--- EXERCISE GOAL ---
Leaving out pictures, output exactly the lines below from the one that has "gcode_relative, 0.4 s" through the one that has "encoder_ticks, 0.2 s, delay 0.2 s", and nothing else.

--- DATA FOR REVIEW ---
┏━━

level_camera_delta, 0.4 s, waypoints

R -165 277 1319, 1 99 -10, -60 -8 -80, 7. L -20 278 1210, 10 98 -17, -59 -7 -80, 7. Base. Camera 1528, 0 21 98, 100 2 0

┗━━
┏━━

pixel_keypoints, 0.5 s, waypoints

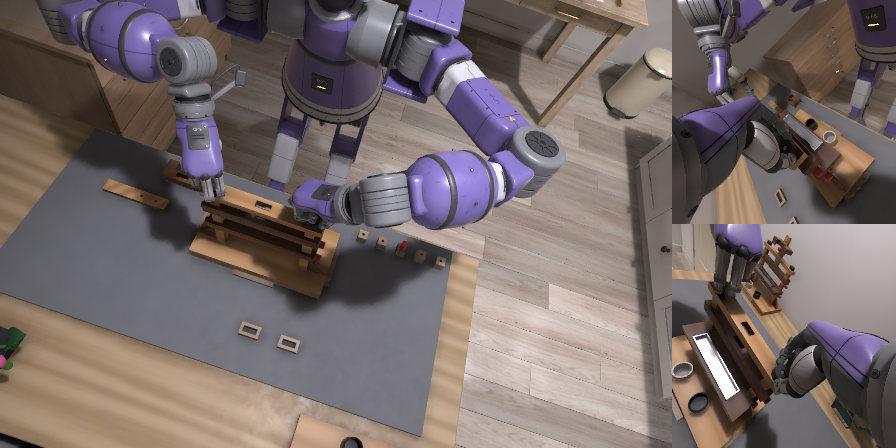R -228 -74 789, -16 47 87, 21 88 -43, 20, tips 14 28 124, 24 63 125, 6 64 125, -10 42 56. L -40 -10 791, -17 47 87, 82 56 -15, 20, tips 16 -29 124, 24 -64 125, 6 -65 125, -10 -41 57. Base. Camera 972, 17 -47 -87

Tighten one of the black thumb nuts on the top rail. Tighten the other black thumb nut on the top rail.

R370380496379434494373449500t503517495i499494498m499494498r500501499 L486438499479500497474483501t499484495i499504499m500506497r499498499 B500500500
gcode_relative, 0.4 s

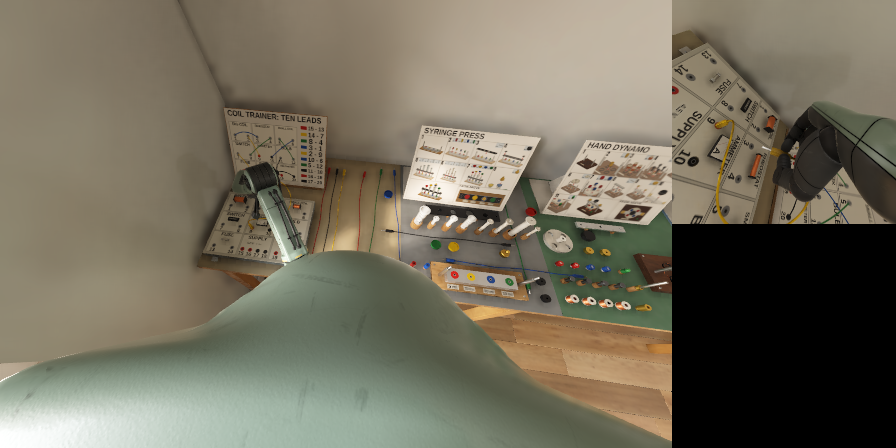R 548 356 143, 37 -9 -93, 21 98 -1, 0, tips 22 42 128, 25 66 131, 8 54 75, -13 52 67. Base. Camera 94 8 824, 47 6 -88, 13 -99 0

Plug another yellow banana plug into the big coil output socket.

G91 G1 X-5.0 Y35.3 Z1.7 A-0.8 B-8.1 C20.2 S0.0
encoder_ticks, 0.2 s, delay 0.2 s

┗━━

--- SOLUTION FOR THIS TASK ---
gcode_relative, 0.4 s

R 548 356 143, 37 -9 -93, 21 98 -1, 0, tips 22 42 128, 25 66 131, 8 54 75, -13 52 67. Base. Camera 94 8 824, 47 6 -88, 13 -99 0

Plug another yellow banana plug into the big coil output socket.

G91 G1 X-5.0 Y35.3 Z1.7 A-0.8 B-8.1 C20.2 S0.0
encoder_ticks, 0.2 s, delay 0.2 s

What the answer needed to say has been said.